Губы ее дрогнули, она что-то прошептала в ответ и продолжала разглядывать его черными, как безлунная ночь, глазами. Войдя в комнату, он хотел закрыть дверь, но она не уходила, немая, загадочная; в чувственных губах и косящих глазах ее читалось жадное, нетерпеливое ожидание голодной кошки. Он помедлил, и опять в тяжелом, неровном шуме крови послышался близкий, настойчивый голос Тома, на этот раз невнятный и от этого еще более жуткий.

Он захлопнул дверь перед ней, оставив ее в темноте, но тут же распахнул снова. Никого. Она растаяла без малейшего шороха. Он быстро затворил дверь и задвинул два тяжелых болта.

Неожиданно им овладело гнетущее недоверие. Почему ведьмы спорили, куда его поместить? Что означал пристальный взгляд девушки, словно пытавшейся навсегда запомнить его черты? Собственная нервозность не понравилась ему: не хватало еще самому потерять человеческий облик.

Он внимательно осмотрел комнату. В пространстве между полом и потолком с трудом помещалась кровать с роскошным пологом, скорее даже балдахином, и тяжелыми шторами спереди и сзади — кровать и впрямь архиепископская. Внушительный стол с богатой резьбой по углам, на редкость солидные кресла — добыча из замка какого-нибудь гранда — и у самой стены высокий, узкий шкаф с двойными дверцами. Он подергал их. Заперто. Промелькнувшее подозрение заставило его схватить лампу и изучить шкаф поближе. Нет, на потайной ход не похоже. Массивный, высокий шкаф на целый дюйм отстоял от стены. Он взглянул на дверные запоры. Они тоже не подведут, можно спать спокойно. «Но удастся ли заснуть?» — озабоченно подумал он. Если бы рядом был Том — опора и верный помощник не в одном опасном деле, заботливый наставник, учивший его осторожности. «Погибнуть в бою — много ума не надо, — говаривал он. — А вот уцелеть и наутро с новой силой бить француза — задача похитрей».

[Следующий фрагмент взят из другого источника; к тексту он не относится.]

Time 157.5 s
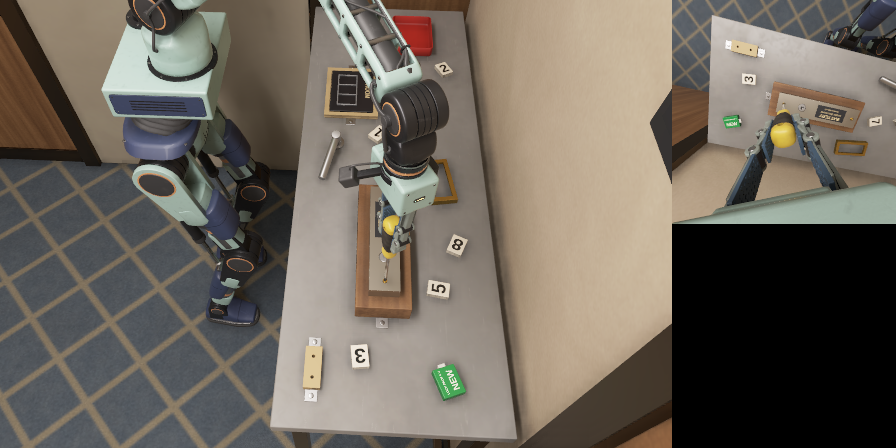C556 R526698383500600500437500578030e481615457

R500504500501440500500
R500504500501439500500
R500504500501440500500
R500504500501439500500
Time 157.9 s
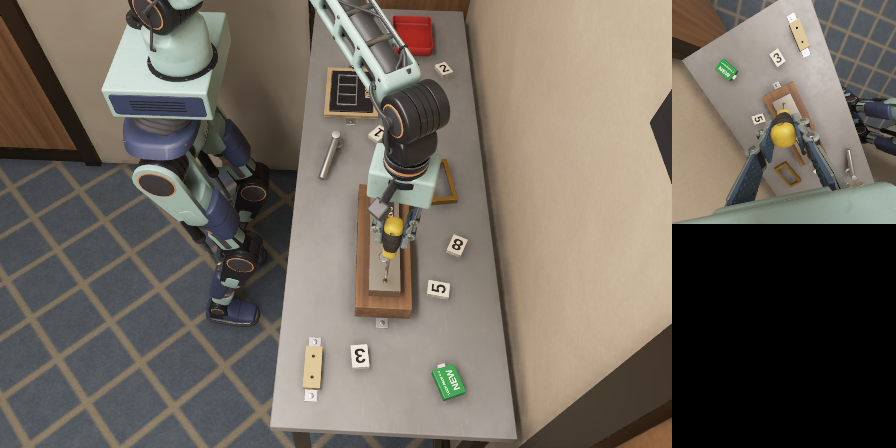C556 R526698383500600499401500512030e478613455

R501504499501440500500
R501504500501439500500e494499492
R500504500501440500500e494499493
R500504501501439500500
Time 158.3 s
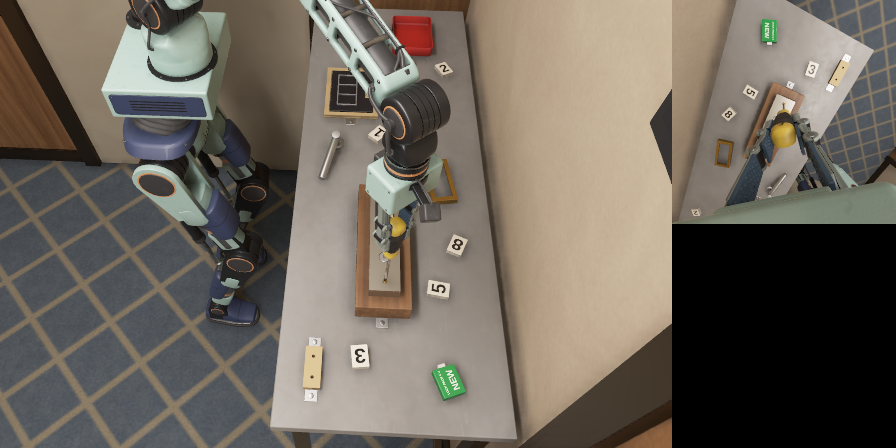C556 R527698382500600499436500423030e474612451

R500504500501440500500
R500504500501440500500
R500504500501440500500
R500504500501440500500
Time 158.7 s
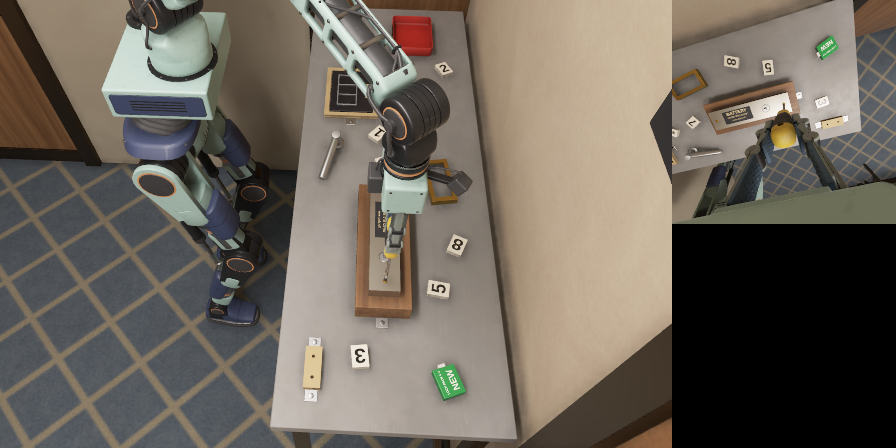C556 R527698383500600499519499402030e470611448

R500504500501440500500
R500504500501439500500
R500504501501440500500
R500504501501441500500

Берн с трудом удерживался, чтобы не вслушиваться в тишину. Почему-то он верил, что нарушить ее может только неотступный шепот Тома. Он уже дважды слышал его. Странно! Хотя, если рассудить здраво, последние тридцать часов он только о Томе и думает, и, что самое главное, думает безрезультатно. Из смутных подозрений родился пока только один вывод — Том исчез. Вывод пугающий и неопределенный. Исчез! Куда, как?

Он поежился — должно быть, от озноба. Том не мог исчезнуть. Берну только что о нем рассказали. И снова зашумело в ушах. Молодой человек не двигался, каждую секунду ожидая различить в пульсирующих ударах сердца голос Тома. Он ждал, напрягая слух, но напрасно. Неожиданно у него мелькнула мысль: «Том не исчез, он просто не может говорить».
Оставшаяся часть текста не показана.